A Pacific Research Institute study found that in California, between 1990 and 1999, only 227 teacher dismissal cases reached the final phase of termination hearings. The authors write: "If all these cases occurred in one year, it would represent one-tenth of 1 percent of tenured teachers in the state. Yet, this number was spread out over an entire decade." In Los Angeles alone, over the same time period, only one teacher went through the dismissal process from start to finish. See Pamela A. Riley, et al., "Contract for Failure," Pacific Research Institute (2002).

That the vast majority of districts have no teachers deserving of an unsatisfactory rating does not seem to correlate with our knowledge of most professions that routinely have individuals in them who are not well suited to the job. Nor do these teacher ratings seem to correlate with school performance, suggesting teacher evaluations are not a meaningful measure of teacher effectiveness.
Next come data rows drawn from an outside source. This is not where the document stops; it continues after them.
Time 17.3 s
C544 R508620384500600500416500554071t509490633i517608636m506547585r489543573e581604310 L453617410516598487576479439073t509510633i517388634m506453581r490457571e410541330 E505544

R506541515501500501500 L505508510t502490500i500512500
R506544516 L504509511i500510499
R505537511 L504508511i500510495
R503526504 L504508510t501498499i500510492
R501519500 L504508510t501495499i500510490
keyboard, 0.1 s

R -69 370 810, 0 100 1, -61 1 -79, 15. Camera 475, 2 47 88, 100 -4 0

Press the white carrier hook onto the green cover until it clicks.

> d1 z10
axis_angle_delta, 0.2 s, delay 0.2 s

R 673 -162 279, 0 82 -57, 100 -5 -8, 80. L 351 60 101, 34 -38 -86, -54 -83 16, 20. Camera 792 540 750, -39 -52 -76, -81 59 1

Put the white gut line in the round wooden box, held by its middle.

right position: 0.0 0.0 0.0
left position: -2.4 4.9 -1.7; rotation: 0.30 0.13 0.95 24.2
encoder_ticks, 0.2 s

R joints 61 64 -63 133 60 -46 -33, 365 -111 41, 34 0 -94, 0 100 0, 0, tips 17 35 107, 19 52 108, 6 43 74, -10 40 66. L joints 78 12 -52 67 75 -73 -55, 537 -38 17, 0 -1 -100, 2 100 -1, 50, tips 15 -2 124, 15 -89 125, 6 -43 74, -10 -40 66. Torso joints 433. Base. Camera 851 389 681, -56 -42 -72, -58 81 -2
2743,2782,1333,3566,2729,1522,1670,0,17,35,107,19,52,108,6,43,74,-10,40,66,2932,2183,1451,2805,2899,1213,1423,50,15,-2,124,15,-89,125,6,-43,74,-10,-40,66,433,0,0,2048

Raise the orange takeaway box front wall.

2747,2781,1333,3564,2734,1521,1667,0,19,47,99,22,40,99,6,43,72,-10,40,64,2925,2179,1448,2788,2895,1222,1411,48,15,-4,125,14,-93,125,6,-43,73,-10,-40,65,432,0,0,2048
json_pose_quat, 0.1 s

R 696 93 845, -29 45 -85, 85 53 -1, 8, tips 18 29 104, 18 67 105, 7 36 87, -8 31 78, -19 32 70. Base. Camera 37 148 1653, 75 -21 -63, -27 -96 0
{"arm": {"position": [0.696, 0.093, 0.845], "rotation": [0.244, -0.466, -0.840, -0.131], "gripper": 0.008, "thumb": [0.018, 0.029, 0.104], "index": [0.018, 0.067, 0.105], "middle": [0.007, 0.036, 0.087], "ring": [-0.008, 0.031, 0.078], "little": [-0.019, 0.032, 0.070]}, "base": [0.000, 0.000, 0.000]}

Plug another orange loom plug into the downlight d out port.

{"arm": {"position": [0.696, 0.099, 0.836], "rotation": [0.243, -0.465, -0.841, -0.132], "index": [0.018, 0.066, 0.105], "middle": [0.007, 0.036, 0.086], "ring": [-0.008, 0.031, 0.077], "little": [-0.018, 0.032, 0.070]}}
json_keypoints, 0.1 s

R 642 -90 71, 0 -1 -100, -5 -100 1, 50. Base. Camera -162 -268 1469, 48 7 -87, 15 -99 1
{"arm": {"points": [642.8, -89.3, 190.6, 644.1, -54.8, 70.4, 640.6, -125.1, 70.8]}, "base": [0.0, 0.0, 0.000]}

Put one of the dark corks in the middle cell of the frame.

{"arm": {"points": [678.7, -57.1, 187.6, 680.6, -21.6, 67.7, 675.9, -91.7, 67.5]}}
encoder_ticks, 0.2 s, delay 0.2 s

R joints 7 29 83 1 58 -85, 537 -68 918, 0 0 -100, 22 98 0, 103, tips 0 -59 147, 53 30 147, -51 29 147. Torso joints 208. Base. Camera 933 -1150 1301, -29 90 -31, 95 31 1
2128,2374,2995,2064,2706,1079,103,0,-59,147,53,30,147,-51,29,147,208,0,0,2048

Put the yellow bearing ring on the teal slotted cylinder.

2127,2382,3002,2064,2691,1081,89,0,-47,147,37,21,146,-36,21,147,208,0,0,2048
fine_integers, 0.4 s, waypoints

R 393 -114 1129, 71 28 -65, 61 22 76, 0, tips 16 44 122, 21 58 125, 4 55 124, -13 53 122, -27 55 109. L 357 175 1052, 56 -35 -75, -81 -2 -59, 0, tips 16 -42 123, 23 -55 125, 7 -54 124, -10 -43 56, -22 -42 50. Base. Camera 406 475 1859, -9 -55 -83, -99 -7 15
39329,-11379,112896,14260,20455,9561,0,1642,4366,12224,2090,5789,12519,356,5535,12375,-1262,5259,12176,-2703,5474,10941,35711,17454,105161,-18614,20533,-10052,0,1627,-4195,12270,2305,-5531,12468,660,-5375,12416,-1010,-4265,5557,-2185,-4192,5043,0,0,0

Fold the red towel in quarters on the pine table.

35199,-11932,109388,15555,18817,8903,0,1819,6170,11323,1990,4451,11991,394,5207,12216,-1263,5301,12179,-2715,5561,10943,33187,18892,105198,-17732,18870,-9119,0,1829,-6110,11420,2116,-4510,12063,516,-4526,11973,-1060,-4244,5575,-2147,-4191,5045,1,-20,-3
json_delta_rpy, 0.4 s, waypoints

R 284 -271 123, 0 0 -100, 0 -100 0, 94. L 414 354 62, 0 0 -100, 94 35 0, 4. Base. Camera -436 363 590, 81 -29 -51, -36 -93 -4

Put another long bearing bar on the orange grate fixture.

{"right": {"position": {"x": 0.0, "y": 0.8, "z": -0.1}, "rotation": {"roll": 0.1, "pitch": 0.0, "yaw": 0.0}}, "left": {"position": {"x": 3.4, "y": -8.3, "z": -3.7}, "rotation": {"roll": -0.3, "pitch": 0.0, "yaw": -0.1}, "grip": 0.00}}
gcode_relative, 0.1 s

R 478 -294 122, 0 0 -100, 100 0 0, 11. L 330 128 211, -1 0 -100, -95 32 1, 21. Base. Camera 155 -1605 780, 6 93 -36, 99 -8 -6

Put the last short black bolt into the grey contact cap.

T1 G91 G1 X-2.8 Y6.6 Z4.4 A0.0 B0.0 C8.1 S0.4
For more information on the reliability of many evaluation systems, particularly the binary systems used by the vast majority of school districts, see S. Glazerman, D. Goldhaber, S. Loeb, S. Raudenbush, D. Staiger, and G. Whitehurst, "Evaluating Teachers: The Important Role of Value-Added." The Brookings Brown Center Task Group on Teacher Quality, 2010. 

There is growing evidence suggesting that standards-based teacher evaluations that include multiple measures of teacher effectiveness—both objective and subjective measures—correlate with teacher improvement and student achievement. For example see T. Kane, E. Taylor, J. Tyler, and A. Wooten, "Evaluating Teacher Effectiveness." Education Next, Volume 11, No. 3, Summer 2011, pp.55-60; E. Taylor and J. Tyler, "The Effect of Evaluation on Performance: Evidence from Longitudinal Student Achievement Data of Mid-Career Teachers." NBER Working Paper No. 16877, March 2011; as well as H. Heneman III, A. Milanowski, S. Kimball, and A. Odden, "CPRE Policy Brief: Standards-based Teacher Evaluation as a Foundation for Knowledge- and Skill-based Pay," Consortium for Policy Research, March 2006.